Jeffrey Mensah’s “Lobotomy” was a hauntingly powerful piece filled with a story of painstaking and pain-inducing repetition, one dancer struggling to resist and break free from that of which the other dancers were trapped by. Katie Creed’s routine, “The Color Mango,” started out with a solo dancer — one who was defeated by the desire to be like everyone else — that eventually lead a group and showed them the strength and beauty of individuality that was within her all along.

Ryan Bailey’s “Take Leave or Hold On” brought out the image of being an intricate system, each piece holding power, and although breaking at times and depending on outside influences, holding on for the sake of that system. Raven Hardnett’s “Through It All” was a routine of individual pieces making up one system as well, occasionally “breaking code” and falling out of line, but falling together beautifully as a whole back into the synchronicity that it needed to work.

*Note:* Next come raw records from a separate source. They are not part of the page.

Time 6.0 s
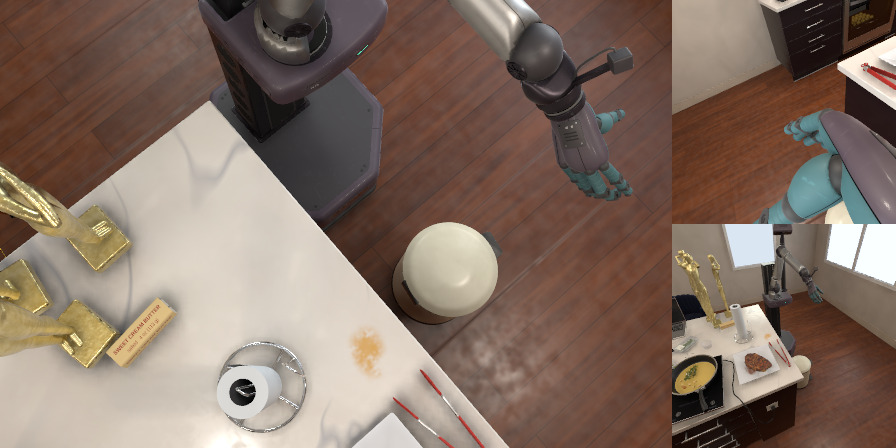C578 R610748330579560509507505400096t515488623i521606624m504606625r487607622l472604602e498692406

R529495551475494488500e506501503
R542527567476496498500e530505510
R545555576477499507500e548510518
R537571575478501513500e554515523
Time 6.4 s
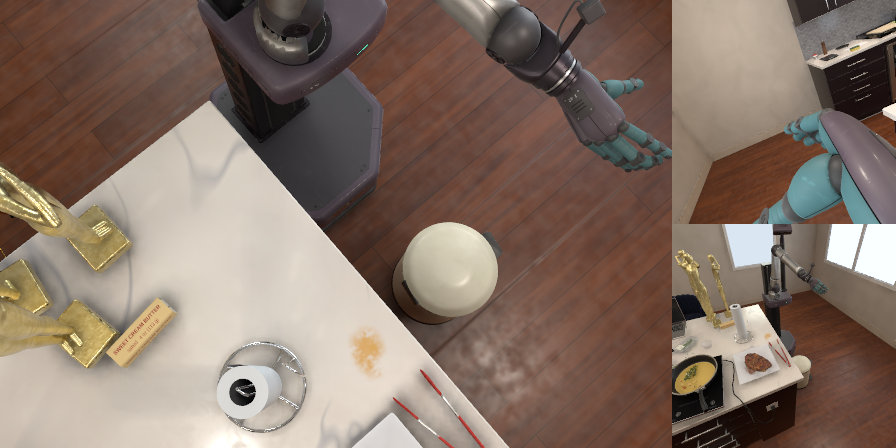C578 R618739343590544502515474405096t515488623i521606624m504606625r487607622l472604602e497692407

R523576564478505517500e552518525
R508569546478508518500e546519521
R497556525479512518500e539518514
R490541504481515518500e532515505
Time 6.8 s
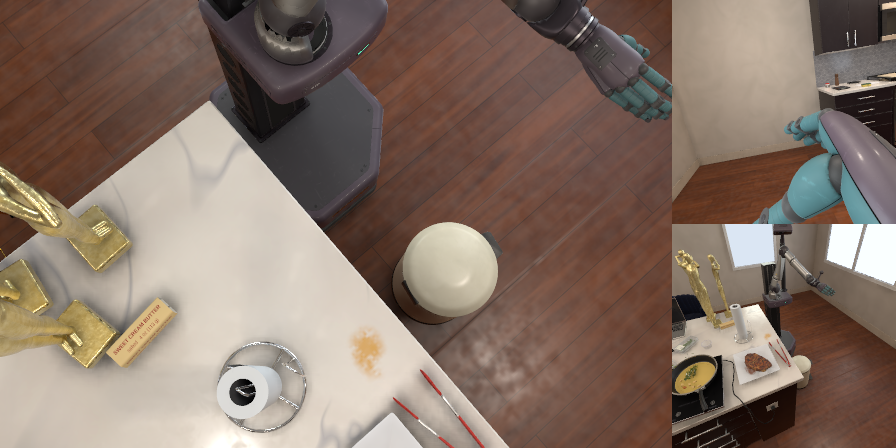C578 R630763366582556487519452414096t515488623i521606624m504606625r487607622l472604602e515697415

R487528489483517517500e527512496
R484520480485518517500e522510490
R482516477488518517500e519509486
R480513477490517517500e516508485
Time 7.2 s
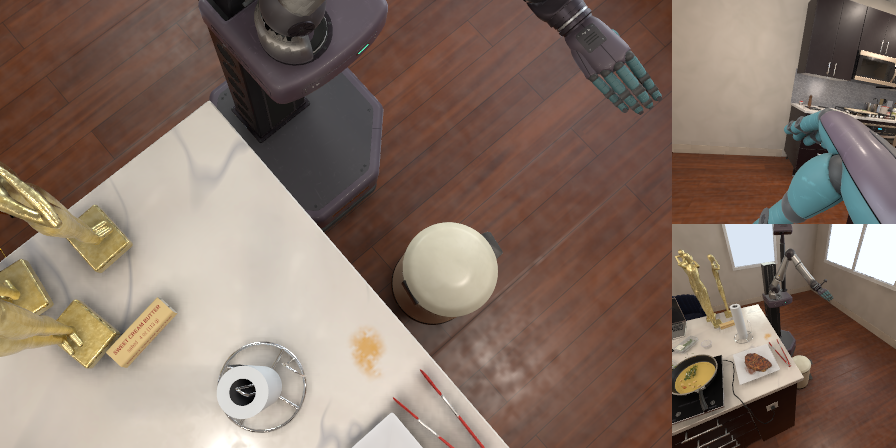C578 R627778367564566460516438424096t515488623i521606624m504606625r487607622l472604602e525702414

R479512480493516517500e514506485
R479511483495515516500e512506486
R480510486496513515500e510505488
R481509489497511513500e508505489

Two of the senior choreographers, Mensah and Hardnett, were able to give insight into the process that goes into creating routines such as these and provide advice to upcoming seniors. According to them, planning began in February when the dancers first held their auditions and continued on throughout the semester as the seniors worked collaboratively with students and staff to perfect the routine, costumes, lighting and music. The dancers themselves ranged from freshmen to seniors, each bringing their own style and passion to the routines.

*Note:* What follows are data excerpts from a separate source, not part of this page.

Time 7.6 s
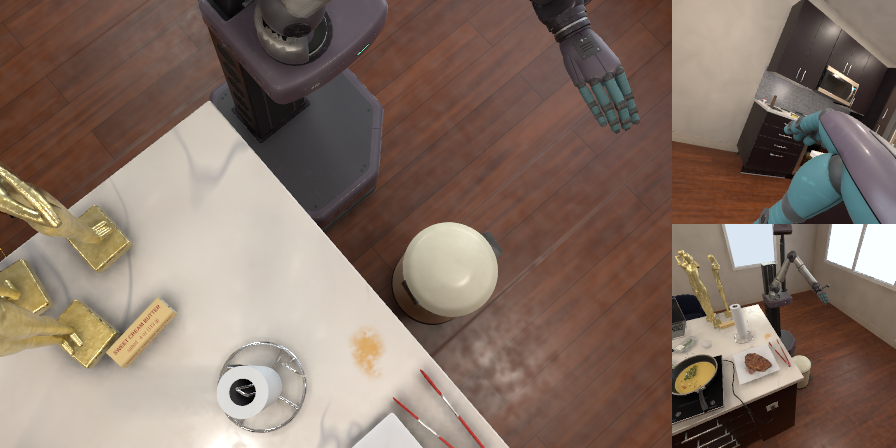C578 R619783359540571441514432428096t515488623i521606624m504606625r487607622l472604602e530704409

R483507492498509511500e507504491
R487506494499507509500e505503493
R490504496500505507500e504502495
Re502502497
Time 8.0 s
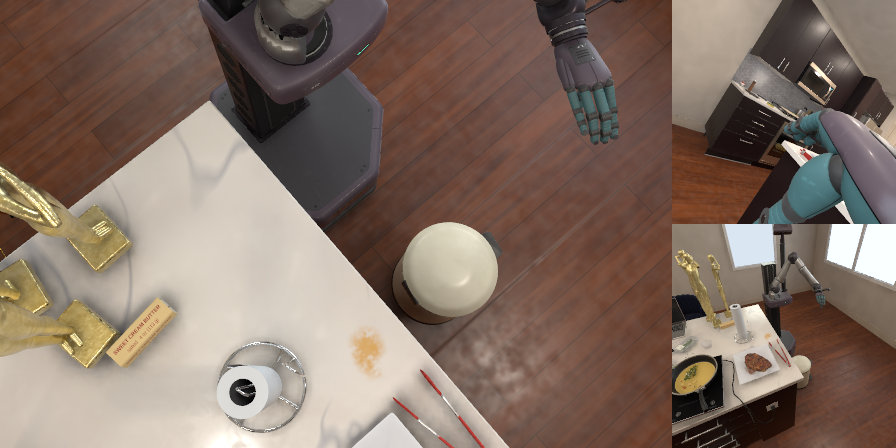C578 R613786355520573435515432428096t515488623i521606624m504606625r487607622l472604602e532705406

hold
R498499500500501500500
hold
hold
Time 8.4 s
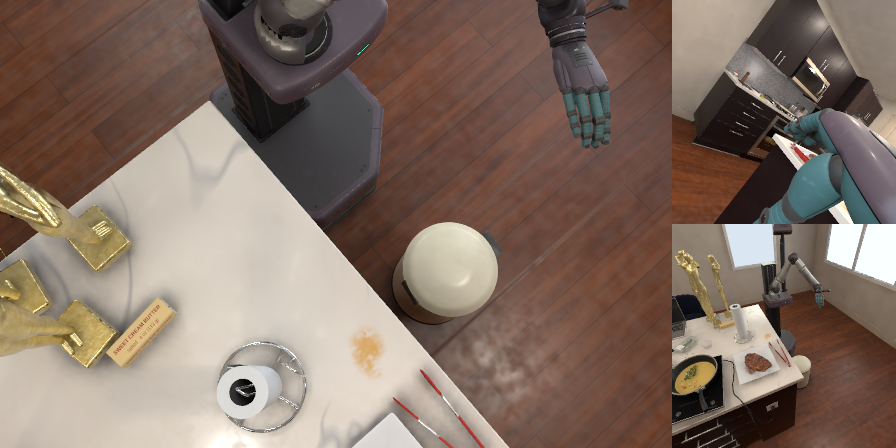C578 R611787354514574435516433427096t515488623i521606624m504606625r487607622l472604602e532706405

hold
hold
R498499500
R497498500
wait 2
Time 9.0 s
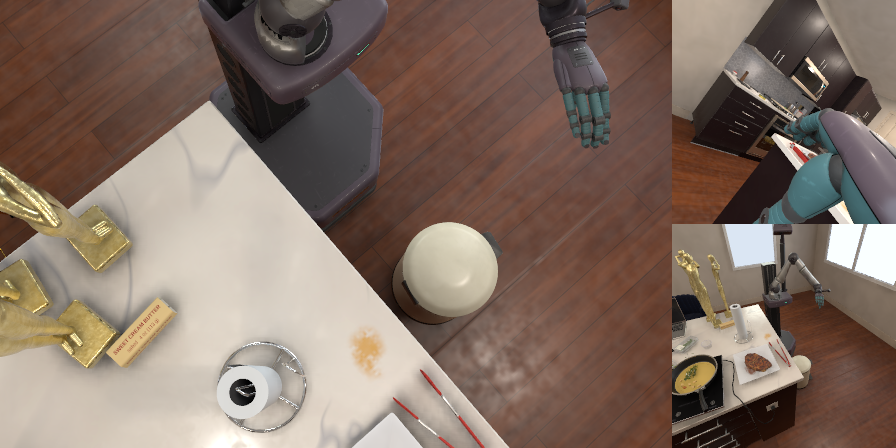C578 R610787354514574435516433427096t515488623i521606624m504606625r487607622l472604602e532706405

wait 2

After bringing everything they have learned over their years of classes at UMBC together into one event and planning process, it all comes down to self-awareness for the senior choreographers. Hardnett stated an important point about taking on the role of the choreographer and adding personal meaning to a large-scale project: “Know what is important to you and know yourself as an artist and what represents you the way that you want to be represented.”

“For this show in particular,” Hardnett said, “it really allowed me to see who I am as a person and the things that I want to represent on stage. Having that sense of self and that confidence in yourself definitely helps me for the future and what I want to do next.”

For underclassmen who are looking forward to their own Senior Dance Concerts, Mensah thoughtfully advised to “pace yourself, take it day by day, stay positive and think of everything that you have done instead of making a checklist of the things that you need to do,” as a way to truly enjoy each step of the experience.

Editor’s Note: Descriptions of dance routines are interpretations by the author.